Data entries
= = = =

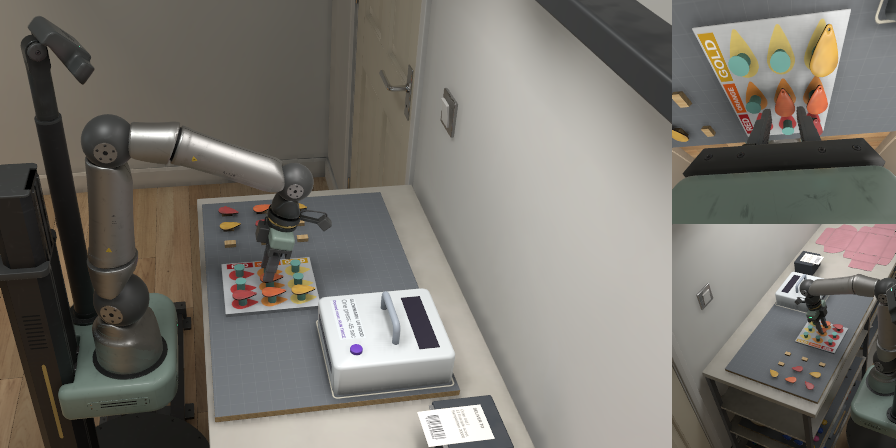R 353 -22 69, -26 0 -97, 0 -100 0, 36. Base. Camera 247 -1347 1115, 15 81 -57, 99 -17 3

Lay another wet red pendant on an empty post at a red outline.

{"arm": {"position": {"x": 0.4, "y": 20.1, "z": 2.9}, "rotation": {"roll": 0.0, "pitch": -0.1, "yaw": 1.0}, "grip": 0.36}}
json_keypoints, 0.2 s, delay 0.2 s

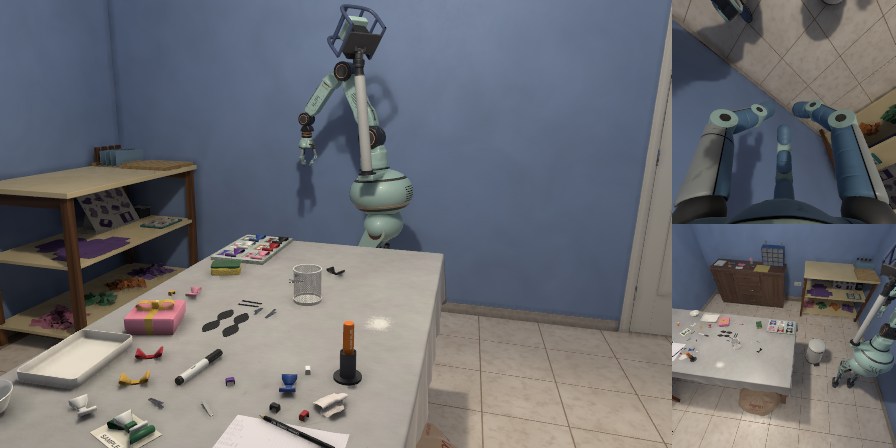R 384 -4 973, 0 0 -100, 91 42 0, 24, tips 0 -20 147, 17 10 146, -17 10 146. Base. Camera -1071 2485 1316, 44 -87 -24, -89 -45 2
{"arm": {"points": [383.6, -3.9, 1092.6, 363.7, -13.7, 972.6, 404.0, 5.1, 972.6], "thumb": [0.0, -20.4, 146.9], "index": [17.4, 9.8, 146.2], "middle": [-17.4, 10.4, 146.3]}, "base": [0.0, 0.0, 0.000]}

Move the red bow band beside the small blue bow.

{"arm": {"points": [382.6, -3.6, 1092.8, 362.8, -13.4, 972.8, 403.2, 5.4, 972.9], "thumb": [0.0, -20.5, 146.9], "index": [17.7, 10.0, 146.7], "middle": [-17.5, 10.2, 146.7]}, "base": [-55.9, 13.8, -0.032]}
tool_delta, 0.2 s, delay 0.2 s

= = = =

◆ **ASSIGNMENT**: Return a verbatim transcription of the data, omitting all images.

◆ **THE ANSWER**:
R 353 -22 69, -26 0 -97, 0 -100 0, 36. Base. Camera 247 -1347 1115, 15 81 -57, 99 -17 3

Lay another wet red pendant on an empty post at a red outline.

{"arm": {"position": {"x": 0.4, "y": 20.1, "z": 2.9}, "rotation": {"roll": 0.0, "pitch": -0.1, "yaw": 1.0}, "grip": 0.36}}
json_keypoints, 0.2 s, delay 0.2 s

R 384 -4 973, 0 0 -100, 91 42 0, 24, tips 0 -20 147, 17 10 146, -17 10 146. Base. Camera -1071 2485 1316, 44 -87 -24, -89 -45 2
{"arm": {"points": [383.6, -3.9, 1092.6, 363.7, -13.7, 972.6, 404.0, 5.1, 972.6], "thumb": [0.0, -20.4, 146.9], "index": [17.4, 9.8, 146.2], "middle": [-17.4, 10.4, 146.3]}, "base": [0.0, 0.0, 0.000]}

Move the red bow band beside the small blue bow.

{"arm": {"points": [382.6, -3.6, 1092.8, 362.8, -13.4, 972.8, 403.2, 5.4, 972.9], "thumb": [0.0, -20.5, 146.9], "index": [17.7, 10.0, 146.7], "middle": [-17.5, 10.2, 146.7]}, "base": [-55.9, 13.8, -0.032]}
tool_delta, 0.2 s, delay 0.2 s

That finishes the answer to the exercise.